Fino a poco tempo fa, non esisteva un vero e proprio reato di bullismo. Era necessario verificare, caso per caso, se i comportamenti rientrassero in fattispecie già previste – percosse, diffamazione, lesioni, minacce – e procedere solo se il bullo aveva compiuto 14 anni.
Nel 2024, però, il legislatore ha compiuto un passo importante con la legge n. 70, che introduce per la prima volta una definizione giuridica di bullismo:
“Ai fini della presente legge, per bullismo si intendono l’aggressione o la molestia reiterate, da parte di una singola persona o di un gruppo di persone, in danno di un minore o di un gruppo di minori, idonee a provocare sentimenti di ansia, di timore, di isolamento o di emarginazione, attraverso atti o comportamenti vessatori, pressioni o violenze fisiche o psicologiche, istigazione al suicidio o all’autolesionismo, minacce o ricatti, furti o danneggiamenti, offese o derisioni”.
La legge mira a prevenire e contrastare il bullismo tramite una “strategia di attenzione e tutela nei confronti dei minori, sia nella posizione di vittime sia in quella di responsabili di illeciti, privilegiando azioni di carattere formativo ed educativo”.
Non si limita alla definizione: introduce un vero protocollo di intervento. L’articolo 2 attribuisce un ruolo centrale al Procuratore della Repubblica presso il Tribunale per i minorenni. In caso di bullismo, si valuta l’attivazione di un percorso di mediazione o di un progetto di intervento educativo a fini rieducativi e riparativi, sotto la direzione dei servizi sociali.

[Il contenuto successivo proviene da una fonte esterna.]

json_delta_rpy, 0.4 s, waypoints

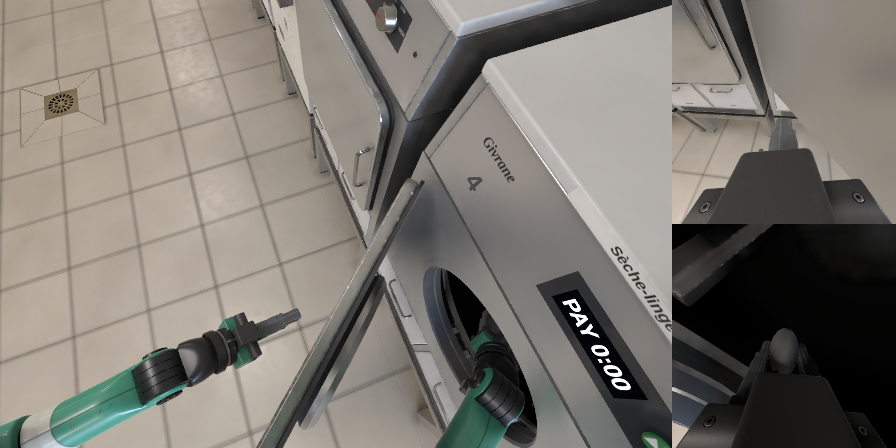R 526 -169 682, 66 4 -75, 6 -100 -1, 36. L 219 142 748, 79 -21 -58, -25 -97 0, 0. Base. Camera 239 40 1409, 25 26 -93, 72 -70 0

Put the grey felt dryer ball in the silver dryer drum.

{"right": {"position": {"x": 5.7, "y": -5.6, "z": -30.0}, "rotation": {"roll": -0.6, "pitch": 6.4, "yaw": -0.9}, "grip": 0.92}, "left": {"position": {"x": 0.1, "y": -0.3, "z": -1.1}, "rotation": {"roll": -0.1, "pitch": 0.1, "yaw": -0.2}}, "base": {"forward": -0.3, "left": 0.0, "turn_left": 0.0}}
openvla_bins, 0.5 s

Questi progetti possono includere volontariato, laboratori artistici, attività sportive o teatrali, e coinvolgono anche la famiglia.
Al termine del percorso, il tribunale valuta i risultati, decidendo se dichiarare concluso il procedimento, proseguirlo, adottare nuove misure o, nei casi più gravi, disporre l’affidamento temporaneo del minore ai servizi sociali o il suo collocamento in una comunità. Resta salva la possibilità di nominare un curatore speciale nei casi previsti dall’articolo 473-bis.8 del Codice di procedura civile.
Ora la sfida è che questa legge non resti solo sulla carta: serve applicazione concreta, capillare e tempestiva. Un cambiamento radicale e collettivo è necessario: nessun altro quattordicenne deve più arrivare a preferire la morte alla vita.